Taxpayers may also be disadvantaged by how capitation rates are set. Actuaries responsible for evaluating state capitation payments often simultaneously perform work for the MCO or a related entity. This dual role compromises the relationship between the actuary, the state, and the MCO, undermining the independence necessary for truly unbiased rate setting—regardless of any purported ethical walls or internal separations within the firm.4

Keys to Reform Managed Care in Utah

  • Strengthening financial and data reporting standards. Policymakers should require comprehensive, audited reporting on MCO business operations, including MLRs, financial statements, and detailed payment data.
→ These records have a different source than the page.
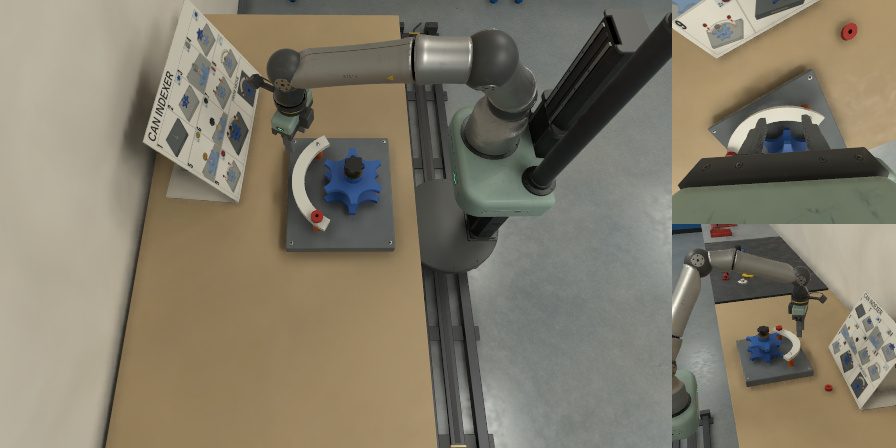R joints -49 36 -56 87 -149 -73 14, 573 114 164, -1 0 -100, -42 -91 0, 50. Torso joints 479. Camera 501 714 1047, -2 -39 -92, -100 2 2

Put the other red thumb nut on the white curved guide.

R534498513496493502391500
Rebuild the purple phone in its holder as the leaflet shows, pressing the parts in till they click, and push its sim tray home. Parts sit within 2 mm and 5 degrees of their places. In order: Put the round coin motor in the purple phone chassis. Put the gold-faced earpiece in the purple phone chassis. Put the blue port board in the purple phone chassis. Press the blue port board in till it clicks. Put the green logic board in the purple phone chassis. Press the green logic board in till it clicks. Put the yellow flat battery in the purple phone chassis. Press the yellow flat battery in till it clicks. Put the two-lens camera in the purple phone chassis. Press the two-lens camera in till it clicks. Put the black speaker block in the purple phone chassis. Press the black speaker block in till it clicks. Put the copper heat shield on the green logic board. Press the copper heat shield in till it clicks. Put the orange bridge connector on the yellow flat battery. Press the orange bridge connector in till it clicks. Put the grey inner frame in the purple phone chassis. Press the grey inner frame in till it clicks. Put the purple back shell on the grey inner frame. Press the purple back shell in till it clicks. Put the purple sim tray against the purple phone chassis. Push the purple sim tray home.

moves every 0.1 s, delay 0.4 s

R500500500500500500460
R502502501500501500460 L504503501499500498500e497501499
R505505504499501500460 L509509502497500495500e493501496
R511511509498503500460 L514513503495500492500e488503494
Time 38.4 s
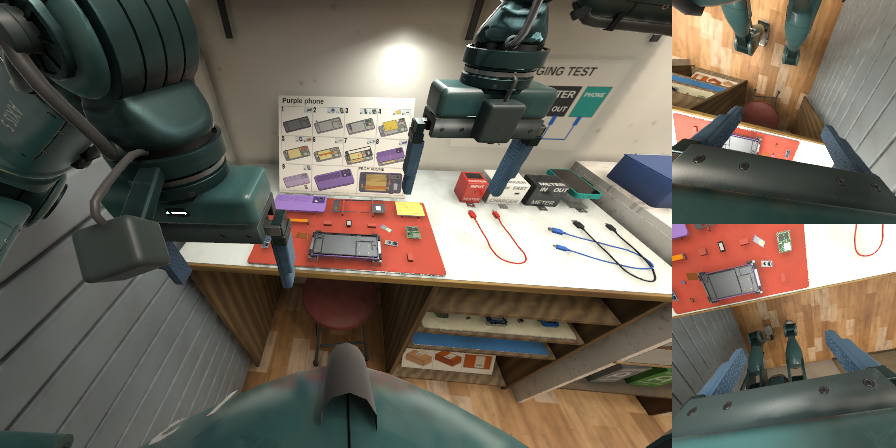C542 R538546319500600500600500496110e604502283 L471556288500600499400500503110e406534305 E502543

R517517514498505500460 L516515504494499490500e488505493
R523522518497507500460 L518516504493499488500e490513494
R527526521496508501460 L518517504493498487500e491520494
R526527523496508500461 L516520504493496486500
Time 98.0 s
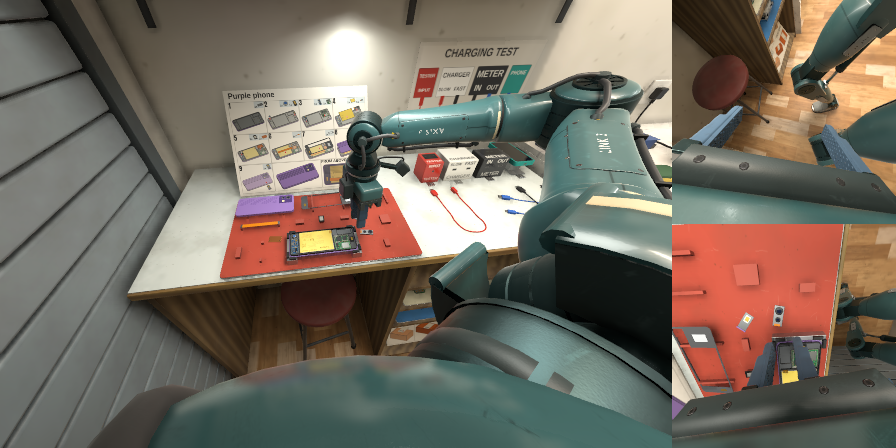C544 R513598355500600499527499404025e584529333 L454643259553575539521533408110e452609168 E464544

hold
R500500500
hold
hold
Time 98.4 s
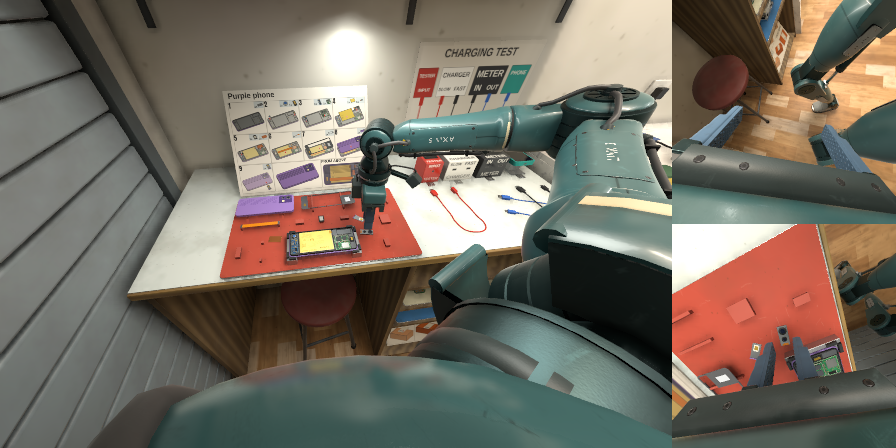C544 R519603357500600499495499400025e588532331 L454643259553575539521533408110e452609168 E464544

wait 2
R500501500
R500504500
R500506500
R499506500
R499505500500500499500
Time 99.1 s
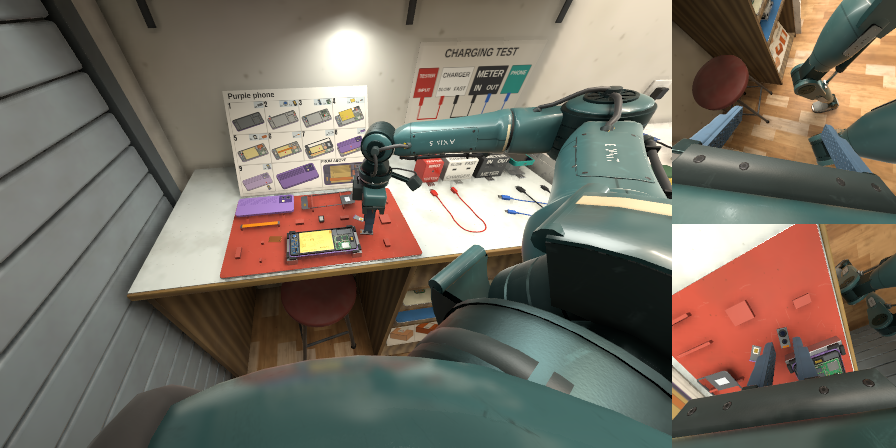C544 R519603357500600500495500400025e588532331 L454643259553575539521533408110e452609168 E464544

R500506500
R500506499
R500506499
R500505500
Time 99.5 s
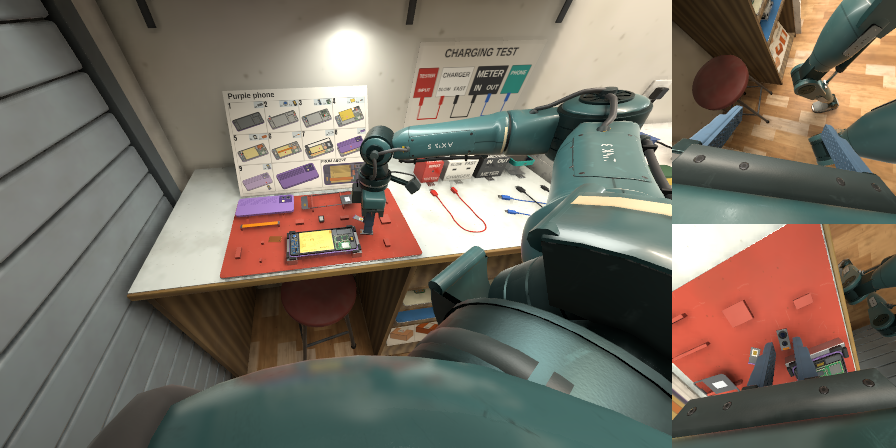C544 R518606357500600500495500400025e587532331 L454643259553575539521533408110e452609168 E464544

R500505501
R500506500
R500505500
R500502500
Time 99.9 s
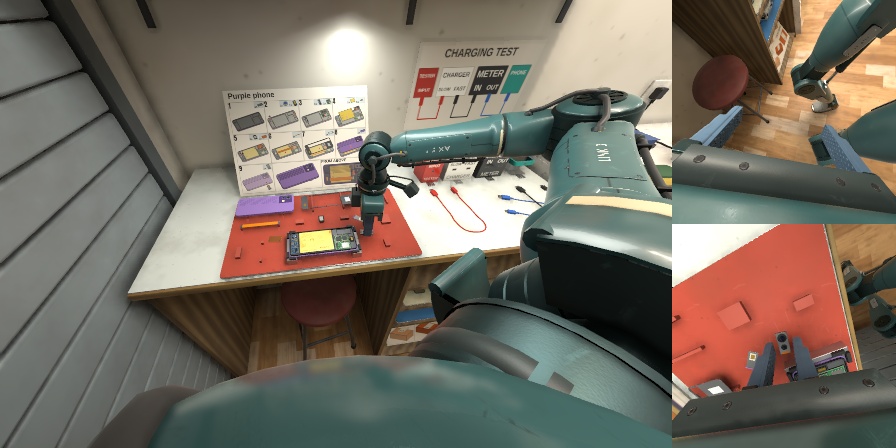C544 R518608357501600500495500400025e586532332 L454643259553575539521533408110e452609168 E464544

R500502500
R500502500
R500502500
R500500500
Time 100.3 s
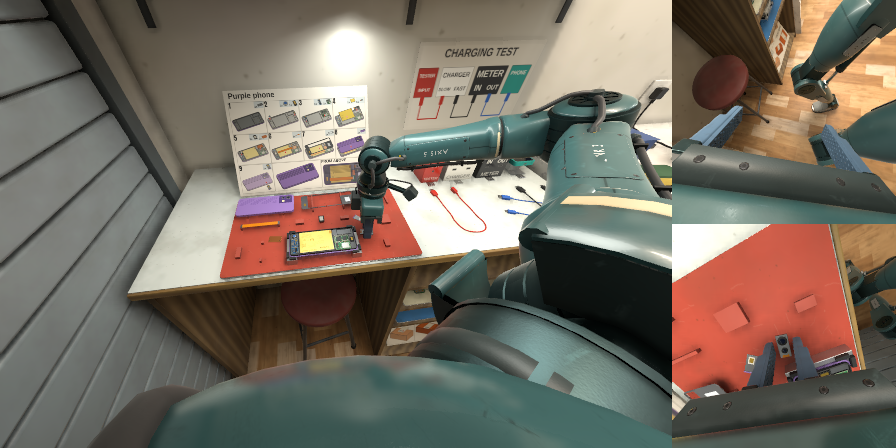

  • Ensuring appropriate rate setting and avoiding shell games. The state should avoid conflicts of interest in actuarial reviews by not contracting with actuaries that also serve MCOs or their related entities. Utah should also prohibit preferential treatment between MCOs and affiliated providers or contractors.
  • Imposing strict enforcement of requirements. Reporting and data-collection mandates are only effective if enforced. The state should reject late or incomplete filings and impose meaningful sanctions on MCOs that fail to comply with reporting standards.